I could go on, but you get the point.
Instead, let me explain why we fully defend American Muslims for Palestine’s right to use the term apartheid.
Apartheid is a legal term precisely defined under international law and refers to policies in any state, not just South Africa. The question is not whether the word is offensive, but whether Israel’s practices in the Occupied Palestinian Territory meet that definition. While people are free to have different opinions, the truth is that many high-ranking Israeli officials, journalists, and human rights experts have already concluded that the term apartheid does indeed accurately describe Israel’s regime.
In fact, the South African government funded an extensive study to answer the question—top legal experts from South Africa, Palestine and Israel spent 15 months looking at international law and Israel’s practices in the Occupied Territory and their 300 page report that stated “this study concludes that Israel has introduced a system of apartheid in the OPT.” (pdf)
So why is it OK when high ranking Israeli officials, and legal scholars use the term apartheid, but considered “morally reprehensible,” “extremist,” “inflammatory,” when Palestinians and American Muslims do exactly the same? At best, this is a double standard of the worst kind. At worst, this is pure bigotry.
Worse, how can critics claim the ad is “targeting one segment of our community.”
What segment? Israel is a state that should be treated like any other- no better and no worse– and as such, people should be able to criticize its policies just as we criticize US policies, or Iranian policies or Mexican policies without being called bigots. If it were any other country, the idea of calling criticism a form of bigotry would be laughable. We don’t think Israel should be singled out for exceptional treatment.

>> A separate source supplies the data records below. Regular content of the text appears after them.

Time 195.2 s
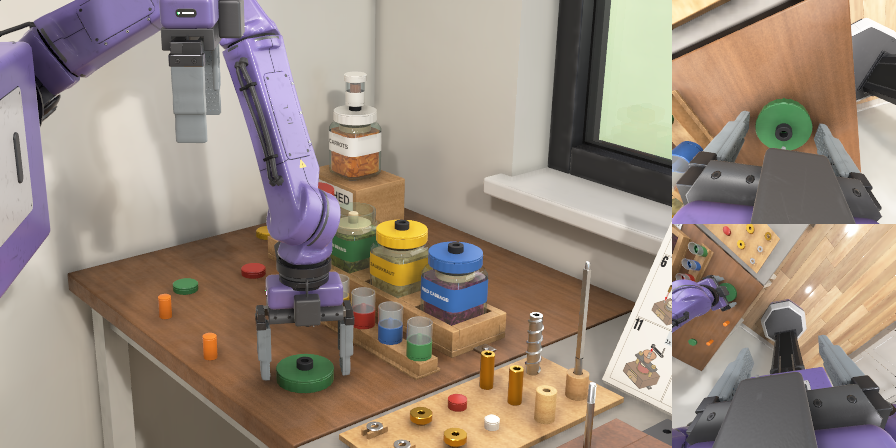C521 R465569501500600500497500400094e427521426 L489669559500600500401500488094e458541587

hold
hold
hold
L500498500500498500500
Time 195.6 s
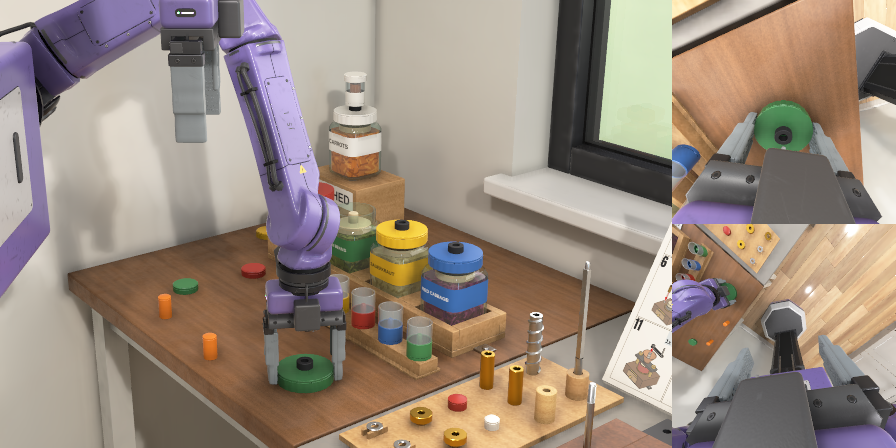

We at Jewish Voice for Peace believe the groups attacking these ads would better serve Jews, Israelis and Palestinians, and all Americans by using their considerable resources and expertise to display outrage not over ads on buses, but instead over the illegal and morally abhorrent Israeli government policy and practices that violate Palestinian human rights.
Palestinians and Jewish Israelis both have the right to live with dignity and opportunity: to go to school and better their lives, provide a home for their families without fear of demolition, travel safely to the hospital for care, and hold the people who have control over them accountable through fair elections.
But in Occupied Palestinian Territory– — over 4 million Palestinians don’t have those rights, while some 600,000 Jewish Israeli settlers do. That’s not fair. That’s called separate and unequal. That’s called Birmingham in the 1950’s –and by some of us, that’s called South Africa during apartheid.
And Shmuel, responding to “intolerance alienating the Jewish community” asks:
Why? Did someone suggest that the Jewish community in SF practises apartheid? Supports apartheid? Defends apartheid? The ad mentions Israel (not the Jewish community), Americans (not Jewish Americans) and the U.S. (not the San Francisco Jewish community).
Had someone called out the “Jewish community” (or at least its mainstream institutions and most vocal spokesmen) for its support and defence of apartheid, that would have been alienating – true, but alienating. If the “Jewish community” can’t take its political choices being challenged (even harshly), then it should stay out of politics.
It’s rather ironic that it is those claiming to defend the Jewish community — not the people behind the ad — who are blaming all Jews (by religious/ethnic association) for Israeli apartheid. Shame on them.
It’s not “dangerous” we’re having this long overdue discussion, in fact it’s quite the opposite.